7 febbraio 2001·Français·Vaud·Tribunal cantonal Cour de droit administratif et public·HTML·3,542 parole·~18 min·2

Riassunto

Plakanda Awi AG c/Paudex | Un panneau publicitaire prévu à proximité d'un passage pour piétons est de nature à entraîner un danger pour la circulation au sens de l'art. 6 LCR.

Testo integrale

CANTON DE VAUD

TRIBUNAL ADMINISTRATIF

Arrêt du 7 février 2001

sur le recours interjeté par la société PLAKANDA AWI AG, représentée par Me Cornelia Seeger Tappy, avocate à Lausanne,

contre

la décision de la Municipalité de Paudex du 19 juin 2000 refusant l'autorisation d'installer un panneau d'affichage à la route du Simplon 30.

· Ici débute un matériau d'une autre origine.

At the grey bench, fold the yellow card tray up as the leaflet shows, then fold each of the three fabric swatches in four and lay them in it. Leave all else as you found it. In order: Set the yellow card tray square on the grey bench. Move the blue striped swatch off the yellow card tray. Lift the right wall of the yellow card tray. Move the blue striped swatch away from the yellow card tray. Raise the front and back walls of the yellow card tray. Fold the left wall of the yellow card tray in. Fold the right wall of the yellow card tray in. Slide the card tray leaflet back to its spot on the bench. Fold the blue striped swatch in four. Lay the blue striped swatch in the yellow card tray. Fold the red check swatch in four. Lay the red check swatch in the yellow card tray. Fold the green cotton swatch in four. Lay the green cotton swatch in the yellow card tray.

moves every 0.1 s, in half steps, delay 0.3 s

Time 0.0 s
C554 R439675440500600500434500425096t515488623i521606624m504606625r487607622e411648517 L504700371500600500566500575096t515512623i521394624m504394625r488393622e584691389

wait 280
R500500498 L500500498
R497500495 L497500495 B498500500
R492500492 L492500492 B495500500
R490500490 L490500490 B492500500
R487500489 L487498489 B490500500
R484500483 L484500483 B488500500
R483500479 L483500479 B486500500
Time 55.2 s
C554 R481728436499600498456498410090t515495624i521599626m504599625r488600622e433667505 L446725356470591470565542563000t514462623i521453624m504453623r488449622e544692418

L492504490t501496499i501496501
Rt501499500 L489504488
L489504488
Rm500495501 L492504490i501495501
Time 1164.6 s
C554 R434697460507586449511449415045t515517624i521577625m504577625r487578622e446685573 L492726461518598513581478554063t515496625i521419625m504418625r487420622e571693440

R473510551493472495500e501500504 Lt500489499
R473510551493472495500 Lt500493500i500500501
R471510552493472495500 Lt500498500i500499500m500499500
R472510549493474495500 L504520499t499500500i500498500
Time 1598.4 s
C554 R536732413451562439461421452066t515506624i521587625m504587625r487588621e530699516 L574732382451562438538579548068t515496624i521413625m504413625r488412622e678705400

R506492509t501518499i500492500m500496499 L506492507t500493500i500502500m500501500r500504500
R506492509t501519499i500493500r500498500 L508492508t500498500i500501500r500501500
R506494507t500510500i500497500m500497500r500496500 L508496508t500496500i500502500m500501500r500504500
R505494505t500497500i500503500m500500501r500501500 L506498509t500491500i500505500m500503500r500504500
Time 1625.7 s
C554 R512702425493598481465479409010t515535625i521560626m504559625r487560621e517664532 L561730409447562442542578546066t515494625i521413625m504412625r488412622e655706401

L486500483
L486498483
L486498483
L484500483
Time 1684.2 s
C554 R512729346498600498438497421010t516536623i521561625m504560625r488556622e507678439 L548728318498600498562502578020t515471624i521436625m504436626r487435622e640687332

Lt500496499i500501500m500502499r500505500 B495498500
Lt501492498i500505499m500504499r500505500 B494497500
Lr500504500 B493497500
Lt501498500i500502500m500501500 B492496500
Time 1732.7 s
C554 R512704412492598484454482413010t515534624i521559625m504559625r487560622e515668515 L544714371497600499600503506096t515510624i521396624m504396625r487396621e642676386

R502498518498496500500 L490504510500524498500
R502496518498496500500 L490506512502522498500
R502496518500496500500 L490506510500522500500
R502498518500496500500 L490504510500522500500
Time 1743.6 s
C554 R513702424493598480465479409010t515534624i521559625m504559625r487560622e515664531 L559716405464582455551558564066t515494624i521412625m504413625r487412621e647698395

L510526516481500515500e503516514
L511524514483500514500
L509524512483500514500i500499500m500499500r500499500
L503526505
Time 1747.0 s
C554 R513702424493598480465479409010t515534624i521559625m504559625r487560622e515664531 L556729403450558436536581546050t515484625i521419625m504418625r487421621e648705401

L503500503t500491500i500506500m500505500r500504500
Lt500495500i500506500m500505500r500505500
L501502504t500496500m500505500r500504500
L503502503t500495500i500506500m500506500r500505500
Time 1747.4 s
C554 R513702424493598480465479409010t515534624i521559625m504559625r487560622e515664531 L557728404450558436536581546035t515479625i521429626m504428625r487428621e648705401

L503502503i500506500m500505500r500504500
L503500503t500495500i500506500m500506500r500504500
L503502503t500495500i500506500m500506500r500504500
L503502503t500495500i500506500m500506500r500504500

* * * * * * * * * * * * * * * *

Composition de la section: M. Eric Brandt, président; Mme L. Bonanomi et M. B. Dufour, assesseurs.

Vu les faits suivants:

A.                     La société Plakanda Awi AG a déposé le 7 juin 2000 à la Municipalité de Paudex (ci-après : la municipalité) une demande d'autorisation pour un emplacement destiné à la pose d'un panneau d'affichage (format R 12 N -"soleil" - recto/verso de 277 x 130 cm) à la route du Simplon 30. La demande était accompagnée d'un photomontage du panneau à l'emplacement projeté.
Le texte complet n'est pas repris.